Ayak bileğinin birçok kemik ve bağdan oluşan bir yapı olduğunu hatırlatan Dr. Öğr. Üyesi Aksu, bağlar ve tendonlar üzere kendi kan damarı olmayan yapılar ziyan gördüğünde iyileşmelerin kemik ve kas dokusuna nazaran daha uzun sürdüğünü söyledi. Bu durumda hastanın uzun süren kronik ağrı yaşayabildiğini belirten Dr. Öğr. Ü. Aksu kelamlarına şöyle devam etti: “Özellikle ağrı akut bir travmadan kaynaklanmıyorsa, uygun olmayan sportif faaliyete bağlıysa yavaş yavaş gelişebilir fakat bir noktadan sonra artık hastanın üzerine basmasına mahzur olacak düzeye kadar ulaşabilir. Hasebiyle bunların evvelce tespit edilmesi çok kıymetli. Bu nedenle şuurlu spor yapılmalı. Germe / esneme antrenmanları yapılmadan spora başlanmamalı. Aksi taktirde hastalar bağ yaralanmalarıyla karşımıza gelebiliyor.”
“AĞRI DEVAM EDİYORSA KESİNLİKLE TABİBE BAŞVURULMALI”
Özellikle bir travma sonrasında gelişen ayak bileği ağrılarında birtakım noktalara dikkat edilmesi gerektiğini anlatan Dr. Öğr. Ü. Aksu, “Travma sonrasında şayet hasta ayağının üzerine hiçbir formda basamıyor, adım atamıyorsa vakit kaybetmeden tabibe başvurulmalı. Şayet en az dört beş adım atılabiliyorsa ve bir ortopedi doktoruna süratli ulaşım imkanı yok ise bu durumda ayak bileği üst kaldırılıp buz uygulaması yapılabilir. Lakin şikayetleri birkaç gün içinde geçmez ise kesinlikle tabibe başvurulmalı” dedi. Rastgele bir travmatik neden olmadan ayak bileğinde şişlik ya da ağrı oluşması durumunda ise ayrıntılı inceleme için vakit kaybedilmeden detaylı inceleme için tabibe başvurulması gerektiğini anlatan Dr. Öğr. Ü. Aksu, “Çünkü bu ağrılar romatizmal sebeplerden olabileceği üzere az de olsa eklem iltihabı nedeniyle de karşımıza çıkabiliyor. Bu tip durumlarda çabucak müdahale etmek gerekiyor” diye konuştu.

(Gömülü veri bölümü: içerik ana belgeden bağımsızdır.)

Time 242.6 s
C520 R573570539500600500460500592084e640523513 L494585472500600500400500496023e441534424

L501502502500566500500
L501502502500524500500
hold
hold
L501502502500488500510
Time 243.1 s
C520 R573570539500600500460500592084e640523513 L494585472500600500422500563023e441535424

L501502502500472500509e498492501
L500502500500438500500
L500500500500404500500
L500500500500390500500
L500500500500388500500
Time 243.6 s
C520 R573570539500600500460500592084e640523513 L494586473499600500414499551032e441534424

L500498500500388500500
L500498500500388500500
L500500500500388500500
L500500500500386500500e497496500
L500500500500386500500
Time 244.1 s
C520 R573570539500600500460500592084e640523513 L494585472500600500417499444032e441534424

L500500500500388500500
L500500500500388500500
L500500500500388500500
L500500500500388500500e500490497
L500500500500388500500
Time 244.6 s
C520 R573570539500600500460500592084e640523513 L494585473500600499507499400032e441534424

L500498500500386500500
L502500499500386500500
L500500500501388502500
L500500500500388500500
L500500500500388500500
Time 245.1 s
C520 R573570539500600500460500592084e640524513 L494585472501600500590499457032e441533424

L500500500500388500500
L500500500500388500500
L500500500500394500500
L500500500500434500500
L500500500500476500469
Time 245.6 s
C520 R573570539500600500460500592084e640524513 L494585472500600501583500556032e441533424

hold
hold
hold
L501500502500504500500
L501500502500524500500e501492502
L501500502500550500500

TANIYA NAZARAN FARKLI TEDAVİ YAKLAŞIMLARI UYGULANIYOR
Tedavi yollarının sebebe nazaran değişebildiğini söyleyen Yeditepe Üniversitesi Kozyatağı Hastanesi Ortopedi ve Travmatoloji Uzmanı Dr. Öğr. Üyesi Burak Davet Aksu, kelamlarına şöyle devam etti: “Burada şikayetin sebebini tespit etmek gerekiyor ki bu noktada fizik muayene çok kıymetli. Hastanın durumuna nazaran daha ileri tetkiklerle tanıyı netleştiririz. Bölgesel bir kıkırdak hasarı varsa cerrahi tedaviler ön planda olabiliyor. Kronik tendon ya da bağ sorunlarında enjeksiyonlardan yararlanıyoruz.”

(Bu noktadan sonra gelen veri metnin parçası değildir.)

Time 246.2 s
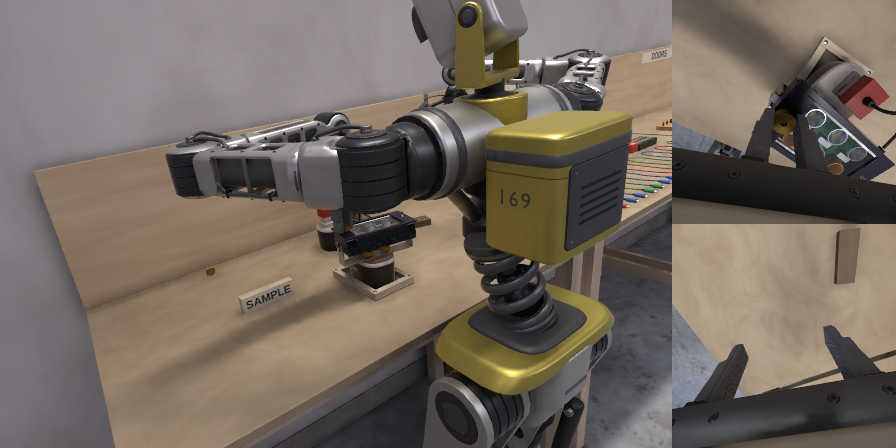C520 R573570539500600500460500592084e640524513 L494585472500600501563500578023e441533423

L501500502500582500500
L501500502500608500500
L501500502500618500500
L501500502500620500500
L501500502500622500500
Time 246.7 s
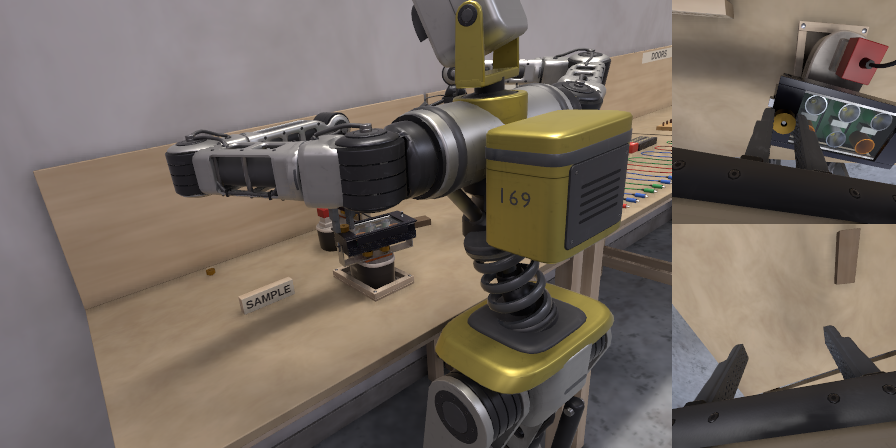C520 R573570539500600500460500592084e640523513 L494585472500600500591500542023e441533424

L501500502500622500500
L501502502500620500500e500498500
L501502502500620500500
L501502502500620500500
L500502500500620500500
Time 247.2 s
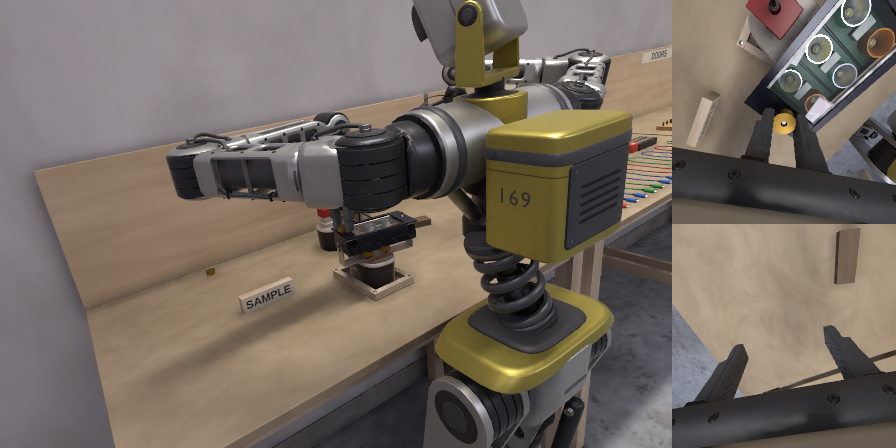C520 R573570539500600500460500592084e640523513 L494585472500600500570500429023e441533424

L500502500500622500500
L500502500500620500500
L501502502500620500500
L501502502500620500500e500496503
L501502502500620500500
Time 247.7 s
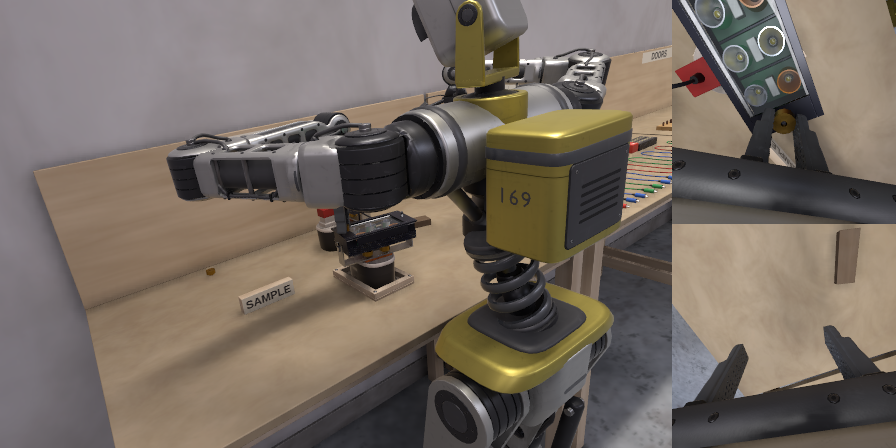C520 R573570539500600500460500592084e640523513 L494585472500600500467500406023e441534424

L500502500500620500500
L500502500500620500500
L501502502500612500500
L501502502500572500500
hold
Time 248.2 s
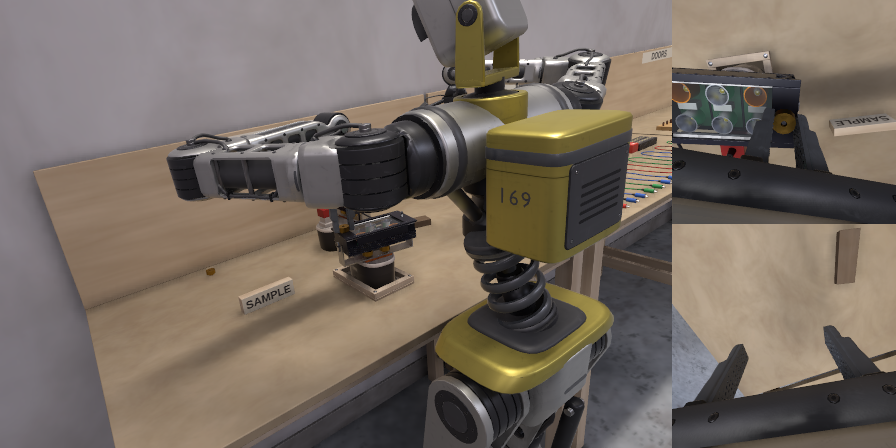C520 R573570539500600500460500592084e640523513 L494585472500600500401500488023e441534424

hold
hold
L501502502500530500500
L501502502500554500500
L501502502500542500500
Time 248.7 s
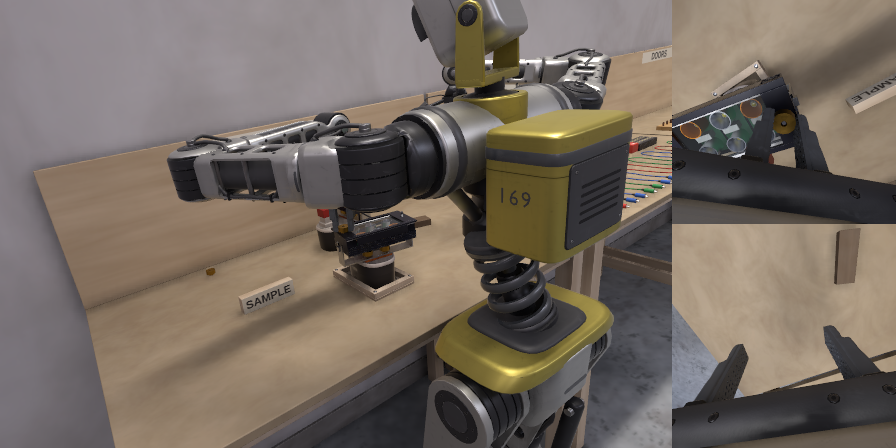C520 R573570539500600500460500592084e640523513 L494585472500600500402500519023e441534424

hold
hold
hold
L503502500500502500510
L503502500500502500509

“BİLİNÇSİZCE YAPILAN MÜDAHALELER SIKINTILARIN BÜYÜMESİNE NEDEN OLABİLİR”
Halen ülkemizde kimi bölgelerde ayak bileğinde ortaya çıkan bu sıkıntılarda “çıkıkçı” üzere hususla ilgili tıbbi bilgisi olmayan şahıslara yönelmenin sorunun tahlilinde çok daha da büyümesine neden olduğunun altını çizen Ortopedi ve Travmatoloji uzmanı Dr. Öğr. Ü. Burak Davet Aksu, “Bilinçsiz ellerde yapılan bu müdahaleler çok daha kolay biçimde çözümlenebilecek sorunların büyümesine neden olabiliyor. Bunu bilerek hareket edilmeli” dedi.